People who have PTSD or C-PTSD from abuse were invalidated as part of the abuse process. Their emotions were minimized, disregarded and made fun of.

To have someone close to you minimize your PTSD, or disbelieve you is re-traumatizing. It gives  the victim into an emotional flashbacks or actual sensory flashbacks.

You can only tolerate being traumatized and re-traumatized so many times.



People with PTSD need understanding and validation.
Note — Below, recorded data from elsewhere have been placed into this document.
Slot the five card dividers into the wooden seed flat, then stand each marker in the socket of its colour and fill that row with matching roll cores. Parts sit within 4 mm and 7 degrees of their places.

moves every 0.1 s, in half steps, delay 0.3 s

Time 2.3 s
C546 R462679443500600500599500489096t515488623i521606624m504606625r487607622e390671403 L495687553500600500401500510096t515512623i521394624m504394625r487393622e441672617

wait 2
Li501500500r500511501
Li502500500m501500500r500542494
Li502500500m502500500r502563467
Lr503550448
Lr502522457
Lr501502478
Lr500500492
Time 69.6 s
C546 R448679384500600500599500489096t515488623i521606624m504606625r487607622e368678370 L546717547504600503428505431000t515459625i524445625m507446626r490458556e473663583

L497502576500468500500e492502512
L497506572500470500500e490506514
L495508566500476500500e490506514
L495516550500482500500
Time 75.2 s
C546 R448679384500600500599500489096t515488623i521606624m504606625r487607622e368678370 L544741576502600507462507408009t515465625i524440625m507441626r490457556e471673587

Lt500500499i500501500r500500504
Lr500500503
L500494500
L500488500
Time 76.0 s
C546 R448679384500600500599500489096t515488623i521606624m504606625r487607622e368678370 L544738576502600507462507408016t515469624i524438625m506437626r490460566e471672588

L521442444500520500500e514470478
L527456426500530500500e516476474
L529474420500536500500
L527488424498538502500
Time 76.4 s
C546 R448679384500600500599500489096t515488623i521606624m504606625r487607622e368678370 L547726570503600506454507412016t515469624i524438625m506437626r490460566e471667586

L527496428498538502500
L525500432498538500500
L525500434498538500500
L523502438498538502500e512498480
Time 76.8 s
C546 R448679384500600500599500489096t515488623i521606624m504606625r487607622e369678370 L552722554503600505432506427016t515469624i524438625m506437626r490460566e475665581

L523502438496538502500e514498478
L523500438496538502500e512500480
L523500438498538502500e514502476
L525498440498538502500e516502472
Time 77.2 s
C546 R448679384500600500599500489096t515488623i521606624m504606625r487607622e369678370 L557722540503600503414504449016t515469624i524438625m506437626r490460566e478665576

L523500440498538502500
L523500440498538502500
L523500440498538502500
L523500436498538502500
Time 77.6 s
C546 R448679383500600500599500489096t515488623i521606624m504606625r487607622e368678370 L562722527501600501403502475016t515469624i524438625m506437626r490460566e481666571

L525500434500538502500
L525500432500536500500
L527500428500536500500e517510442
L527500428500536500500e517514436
They need their loved ones to be sensitive to their triggers, and to pay attention to what the person asks and needs.

Otherwise. the relationships cannot continue in a way that is safe for the PTSD sufferer. The person with PTSD will shut down and crawl inside of themselves. No healthy relationship can be sustained without safety for both people.

1 comment:

  1. I'm not suffering from PTSD but I found myself having to set some big boundaries between my siblings and cousins. My siblings somehow came to believe they could make self-righteous judgments on how I ran my life. Even when their own lives were not far from falling into the nearest crapper.

    As for my cousins, they were fine with me as long as I went along with everything they said, especially their viewpoints on something as "trivial" as politics. Then there was one cousin in particular who married a girl from Russia who lives permanently over here in America but has kept her Russian citizenship. He got very weird one night talking about his admiration, a bromance actually, of Vlad Putin. Given certain other slightly off putting incidents I almost called the FBI on his ass.